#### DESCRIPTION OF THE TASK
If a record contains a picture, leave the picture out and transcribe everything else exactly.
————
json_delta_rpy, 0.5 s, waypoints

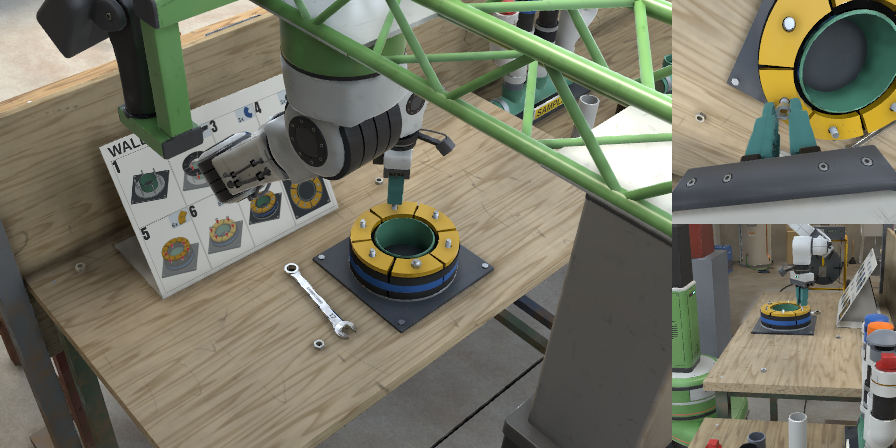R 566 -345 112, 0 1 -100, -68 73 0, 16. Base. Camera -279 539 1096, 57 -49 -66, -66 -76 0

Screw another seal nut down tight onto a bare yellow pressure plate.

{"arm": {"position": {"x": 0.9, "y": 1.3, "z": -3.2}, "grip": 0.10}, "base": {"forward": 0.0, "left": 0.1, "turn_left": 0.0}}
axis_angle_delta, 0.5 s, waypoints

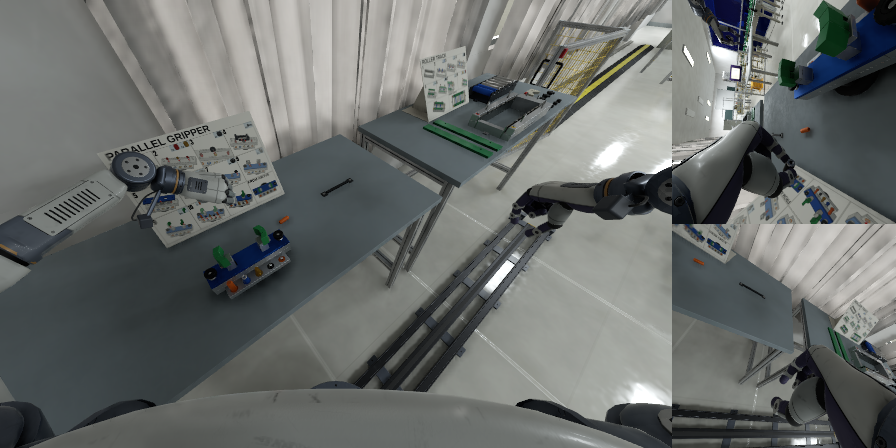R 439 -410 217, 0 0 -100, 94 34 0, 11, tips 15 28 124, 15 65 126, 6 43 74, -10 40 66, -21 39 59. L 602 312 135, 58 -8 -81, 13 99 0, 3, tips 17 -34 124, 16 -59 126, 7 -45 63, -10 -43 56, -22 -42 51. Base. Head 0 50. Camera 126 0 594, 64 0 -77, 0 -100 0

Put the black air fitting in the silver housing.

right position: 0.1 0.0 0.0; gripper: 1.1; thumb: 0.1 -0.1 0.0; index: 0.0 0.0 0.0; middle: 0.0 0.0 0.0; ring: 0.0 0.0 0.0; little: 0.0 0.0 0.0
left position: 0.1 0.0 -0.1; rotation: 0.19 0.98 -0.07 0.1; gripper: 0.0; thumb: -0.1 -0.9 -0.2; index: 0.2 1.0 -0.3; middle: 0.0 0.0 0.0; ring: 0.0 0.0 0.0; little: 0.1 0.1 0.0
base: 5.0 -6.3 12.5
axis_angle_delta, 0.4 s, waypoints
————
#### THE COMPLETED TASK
json_delta_rpy, 0.5 s, waypoints

R 566 -345 112, 0 1 -100, -68 73 0, 16. Base. Camera -279 539 1096, 57 -49 -66, -66 -76 0

Screw another seal nut down tight onto a bare yellow pressure plate.

{"arm": {"position": {"x": 0.9, "y": 1.3, "z": -3.2}, "grip": 0.10}, "base": {"forward": 0.0, "left": 0.1, "turn_left": 0.0}}
axis_angle_delta, 0.5 s, waypoints

R 439 -410 217, 0 0 -100, 94 34 0, 11, tips 15 28 124, 15 65 126, 6 43 74, -10 40 66, -21 39 59. L 602 312 135, 58 -8 -81, 13 99 0, 3, tips 17 -34 124, 16 -59 126, 7 -45 63, -10 -43 56, -22 -42 51. Base. Head 0 50. Camera 126 0 594, 64 0 -77, 0 -100 0

Put the black air fitting in the silver housing.

right position: 0.1 0.0 0.0; gripper: 1.1; thumb: 0.1 -0.1 0.0; index: 0.0 0.0 0.0; middle: 0.0 0.0 0.0; ring: 0.0 0.0 0.0; little: 0.0 0.0 0.0
left position: 0.1 0.0 -0.1; rotation: 0.19 0.98 -0.07 0.1; gripper: 0.0; thumb: -0.1 -0.9 -0.2; index: 0.2 1.0 -0.3; middle: 0.0 0.0 0.0; ring: 0.0 0.0 0.0; little: 0.1 0.1 0.0
base: 5.0 -6.3 12.5
axis_angle_delta, 0.4 s, waypoints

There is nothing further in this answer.